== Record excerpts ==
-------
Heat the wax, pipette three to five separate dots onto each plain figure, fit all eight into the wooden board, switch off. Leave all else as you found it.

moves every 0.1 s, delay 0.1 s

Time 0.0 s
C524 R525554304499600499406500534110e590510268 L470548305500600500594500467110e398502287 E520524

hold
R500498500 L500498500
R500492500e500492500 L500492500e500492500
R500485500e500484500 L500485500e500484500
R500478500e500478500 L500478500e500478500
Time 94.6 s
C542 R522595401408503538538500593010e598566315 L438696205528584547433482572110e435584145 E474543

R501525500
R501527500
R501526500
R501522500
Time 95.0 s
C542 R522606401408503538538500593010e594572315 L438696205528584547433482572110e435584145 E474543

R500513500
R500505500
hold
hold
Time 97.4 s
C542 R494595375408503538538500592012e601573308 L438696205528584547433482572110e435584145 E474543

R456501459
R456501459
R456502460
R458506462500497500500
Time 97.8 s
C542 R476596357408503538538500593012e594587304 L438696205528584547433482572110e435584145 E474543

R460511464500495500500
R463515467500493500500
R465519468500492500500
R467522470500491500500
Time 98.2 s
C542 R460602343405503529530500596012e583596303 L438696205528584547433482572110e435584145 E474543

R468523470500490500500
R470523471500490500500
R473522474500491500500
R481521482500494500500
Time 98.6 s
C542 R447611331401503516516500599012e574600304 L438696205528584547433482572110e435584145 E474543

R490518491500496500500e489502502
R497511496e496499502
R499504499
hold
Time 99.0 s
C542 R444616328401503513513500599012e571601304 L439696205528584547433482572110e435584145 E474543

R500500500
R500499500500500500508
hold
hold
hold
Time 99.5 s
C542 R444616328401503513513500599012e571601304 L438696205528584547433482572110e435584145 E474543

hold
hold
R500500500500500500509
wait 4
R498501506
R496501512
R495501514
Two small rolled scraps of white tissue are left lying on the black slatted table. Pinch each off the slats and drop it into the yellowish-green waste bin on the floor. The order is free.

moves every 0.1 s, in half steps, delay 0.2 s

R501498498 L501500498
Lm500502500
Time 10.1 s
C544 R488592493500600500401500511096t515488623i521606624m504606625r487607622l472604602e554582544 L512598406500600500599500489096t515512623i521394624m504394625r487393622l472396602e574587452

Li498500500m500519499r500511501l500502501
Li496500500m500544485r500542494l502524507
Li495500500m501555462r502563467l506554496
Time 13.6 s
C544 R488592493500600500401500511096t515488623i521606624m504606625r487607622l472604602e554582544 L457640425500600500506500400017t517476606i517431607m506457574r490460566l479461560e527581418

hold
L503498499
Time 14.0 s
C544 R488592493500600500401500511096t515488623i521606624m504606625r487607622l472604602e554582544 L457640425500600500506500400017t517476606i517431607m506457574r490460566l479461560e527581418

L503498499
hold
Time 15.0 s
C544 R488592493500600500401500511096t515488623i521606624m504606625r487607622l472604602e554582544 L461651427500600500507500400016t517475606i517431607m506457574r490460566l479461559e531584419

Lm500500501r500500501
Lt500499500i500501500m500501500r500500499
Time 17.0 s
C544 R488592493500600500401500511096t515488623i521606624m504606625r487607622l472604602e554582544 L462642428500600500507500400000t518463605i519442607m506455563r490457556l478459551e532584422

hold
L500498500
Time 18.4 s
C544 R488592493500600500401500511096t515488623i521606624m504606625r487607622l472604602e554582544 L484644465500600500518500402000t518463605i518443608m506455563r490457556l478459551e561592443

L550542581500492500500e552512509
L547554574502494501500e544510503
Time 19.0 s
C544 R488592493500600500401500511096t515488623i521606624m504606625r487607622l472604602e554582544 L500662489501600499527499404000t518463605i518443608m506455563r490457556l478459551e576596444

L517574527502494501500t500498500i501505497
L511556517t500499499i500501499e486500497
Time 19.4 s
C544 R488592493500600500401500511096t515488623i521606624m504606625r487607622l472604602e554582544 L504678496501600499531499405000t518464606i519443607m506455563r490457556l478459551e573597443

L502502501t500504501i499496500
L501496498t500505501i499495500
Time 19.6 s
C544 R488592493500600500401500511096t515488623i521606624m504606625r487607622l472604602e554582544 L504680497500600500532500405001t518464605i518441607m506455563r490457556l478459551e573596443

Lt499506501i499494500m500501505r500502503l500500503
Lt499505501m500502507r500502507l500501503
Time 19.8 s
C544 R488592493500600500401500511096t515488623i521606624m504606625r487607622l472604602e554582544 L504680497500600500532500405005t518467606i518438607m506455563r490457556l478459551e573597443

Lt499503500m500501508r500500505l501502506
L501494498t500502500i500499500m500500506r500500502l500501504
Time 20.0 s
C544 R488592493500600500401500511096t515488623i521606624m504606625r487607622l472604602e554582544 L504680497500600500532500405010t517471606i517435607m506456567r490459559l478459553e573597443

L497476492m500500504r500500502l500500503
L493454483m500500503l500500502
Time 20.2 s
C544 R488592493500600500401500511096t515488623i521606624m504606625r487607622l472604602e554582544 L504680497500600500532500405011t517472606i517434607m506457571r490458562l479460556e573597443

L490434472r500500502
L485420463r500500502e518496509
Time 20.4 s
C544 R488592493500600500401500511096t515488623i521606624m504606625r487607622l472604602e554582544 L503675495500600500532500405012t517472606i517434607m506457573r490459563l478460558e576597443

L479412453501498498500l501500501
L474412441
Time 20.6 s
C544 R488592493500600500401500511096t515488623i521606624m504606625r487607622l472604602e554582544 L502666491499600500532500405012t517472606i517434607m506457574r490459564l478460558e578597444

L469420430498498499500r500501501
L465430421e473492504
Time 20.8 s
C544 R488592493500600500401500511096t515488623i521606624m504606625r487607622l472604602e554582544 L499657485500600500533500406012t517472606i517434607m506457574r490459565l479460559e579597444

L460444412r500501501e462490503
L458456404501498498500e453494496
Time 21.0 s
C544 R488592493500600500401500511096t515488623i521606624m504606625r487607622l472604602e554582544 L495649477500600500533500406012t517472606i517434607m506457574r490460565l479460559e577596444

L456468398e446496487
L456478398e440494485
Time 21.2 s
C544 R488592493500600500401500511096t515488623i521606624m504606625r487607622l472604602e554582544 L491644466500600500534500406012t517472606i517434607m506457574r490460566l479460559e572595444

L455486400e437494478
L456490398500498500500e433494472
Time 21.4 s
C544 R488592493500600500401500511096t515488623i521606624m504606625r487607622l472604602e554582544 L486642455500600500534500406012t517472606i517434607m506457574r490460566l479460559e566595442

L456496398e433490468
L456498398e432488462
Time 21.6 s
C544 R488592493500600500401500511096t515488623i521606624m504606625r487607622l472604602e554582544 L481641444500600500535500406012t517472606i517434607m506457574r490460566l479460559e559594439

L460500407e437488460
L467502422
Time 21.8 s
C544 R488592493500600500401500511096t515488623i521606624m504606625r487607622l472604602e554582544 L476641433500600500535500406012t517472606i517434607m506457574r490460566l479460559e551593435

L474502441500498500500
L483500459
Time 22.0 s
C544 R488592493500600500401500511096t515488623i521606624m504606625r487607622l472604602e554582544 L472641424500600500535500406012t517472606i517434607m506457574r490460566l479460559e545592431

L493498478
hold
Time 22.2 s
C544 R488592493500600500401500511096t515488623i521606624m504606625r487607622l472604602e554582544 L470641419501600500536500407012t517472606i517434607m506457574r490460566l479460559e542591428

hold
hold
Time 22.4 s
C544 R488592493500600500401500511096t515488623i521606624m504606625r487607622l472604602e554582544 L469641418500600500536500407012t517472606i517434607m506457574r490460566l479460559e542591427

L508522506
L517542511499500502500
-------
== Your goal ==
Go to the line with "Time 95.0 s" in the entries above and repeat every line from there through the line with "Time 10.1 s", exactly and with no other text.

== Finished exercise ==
Time 95.0 s
C542 R522606401408503538538500593010e594572315 L438696205528584547433482572110e435584145 E474543

R500513500
R500505500
hold
hold
Time 97.4 s
C542 R494595375408503538538500592012e601573308 L438696205528584547433482572110e435584145 E474543

R456501459
R456501459
R456502460
R458506462500497500500
Time 97.8 s
C542 R476596357408503538538500593012e594587304 L438696205528584547433482572110e435584145 E474543

R460511464500495500500
R463515467500493500500
R465519468500492500500
R467522470500491500500
Time 98.2 s
C542 R460602343405503529530500596012e583596303 L438696205528584547433482572110e435584145 E474543

R468523470500490500500
R470523471500490500500
R473522474500491500500
R481521482500494500500
Time 98.6 s
C542 R447611331401503516516500599012e574600304 L438696205528584547433482572110e435584145 E474543

R490518491500496500500e489502502
R497511496e496499502
R499504499
hold
Time 99.0 s
C542 R444616328401503513513500599012e571601304 L439696205528584547433482572110e435584145 E474543

R500500500
R500499500500500500508
hold
hold
hold
Time 99.5 s
C542 R444616328401503513513500599012e571601304 L438696205528584547433482572110e435584145 E474543

hold
hold
R500500500500500500509
wait 4
R498501506
R496501512
R495501514
Two small rolled scraps of white tissue are left lying on the black slatted table. Pinch each off the slats and drop it into the yellowish-green waste bin on the floor. The order is free.

moves every 0.1 s, in half steps, delay 0.2 s

R501498498 L501500498
Lm500502500
Time 10.1 s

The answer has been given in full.